Abstract
Purpose :
Purpose: Fuchs endothelial corneal dystrophy (FECD) is a genetic, female predominant, and late-stage oxidative disorder characterized by progressive loss of corneal endothelial cells (CEnCs). Previously, we have reported a decrease in [NAD(P)H: quinone oxidoreductase 1 (NQO1)], an estrogen metabolite detoxifying enzyme, and altered estrogen metabolism in FECD. In this study, we have investigated the role of reactive estrogen metabolites in the estrogen genotoxic pathway for FECD.
Methods :
Methods: NQO1+/+ and NQO1-/- male and female mice were irradiated with UVA (500 J/cm2).
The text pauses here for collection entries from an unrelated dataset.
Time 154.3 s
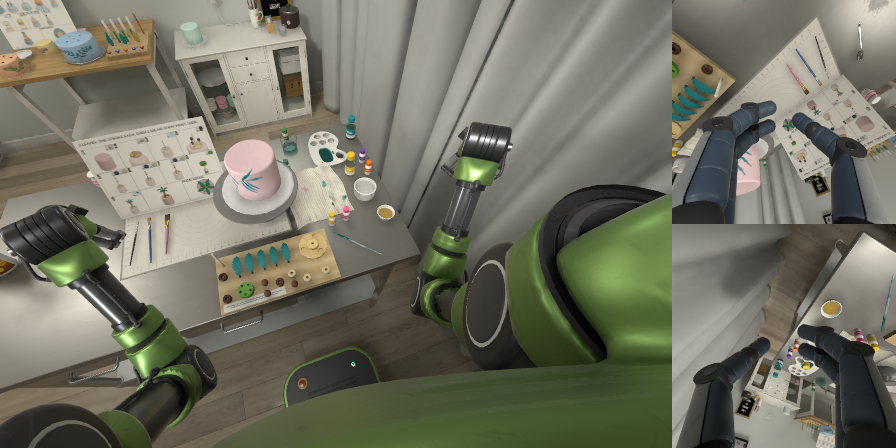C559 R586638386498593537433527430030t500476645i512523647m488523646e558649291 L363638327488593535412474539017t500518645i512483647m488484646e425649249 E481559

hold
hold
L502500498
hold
CEnCs were imaged using a Heidelberg Retinal Imaging Rostock Corneal module (HRT-RCT) and quantified manually at weeks 1,2 and 4 post-UVA. At week 4 post-UVA, toxic estrogen metabolites (4-OHE1/2 2-OHE1/2), depurinating DNA adducts, and neutralized protective estrogen conjugates (4-OCH3E1/2 and 2-OCH3E1/2) were analyzed by Ultraperformance Liquid Chromatography/Tandem Mass Spectrometry (UPLC/MS) in the cornea and reactive oxygen species (ROS) was analyzed in the aqueous humor.
Results :
Results: At week 2 post-UVA, when compared to the baseline, UVA irradiation led to the greatest decrease in HCEnCs in NQO1-/- female mice (45.7%), followed by NQO1-/- males (25%), NQO1+/+ females (24.8%) and then NQO+/+ males (6.8%). UPLC/MS-based metabolites analysis demonstrated that NQO1-/- females had a 4.2-fold increase (p<0.05) in the ratio (OD/OS) of 4-OHE1/2, a 7.4-fold increase (p<0.05) in 2-OHE1/2, a 10.1-fold increase (p<0.05) in 4-OHE1/2 DNA adducts compared to NQO1-/- males, a 10-fold increase (p<0.05) in 2-OHE1/2 for NQO1+/+ female compared to NQO1+/+ male. Thus, increased reactive estrogen adducts may lead to increased susceptibility to CEnC loss in NQO1-/- females. For 4-OCH3E1/2 and 2-OCH3E1/2, NQO1-/- females had a 5-fold and 2.7-fold decrease (p<0.05, respectively) compared to NQO-/- males, explaining the conversion of most estrogen metabolites to toxic byproducts in females. NQO1-/- females had a 3-fold increase in ROS compared to NQO1-/- males and unaltered in NQO1+/+ females and males.
Conclusions :
Conclusions: Our study indicates that NQO1 deficiency accelerates UVA-induced CEnC loss in females due to increased reactive toxic estrogen DNA adducts. This novel study highlights the potential role of NQO1-mediated estrogen metabolite genotoxicity in explaining the higher incidence of FECD in females.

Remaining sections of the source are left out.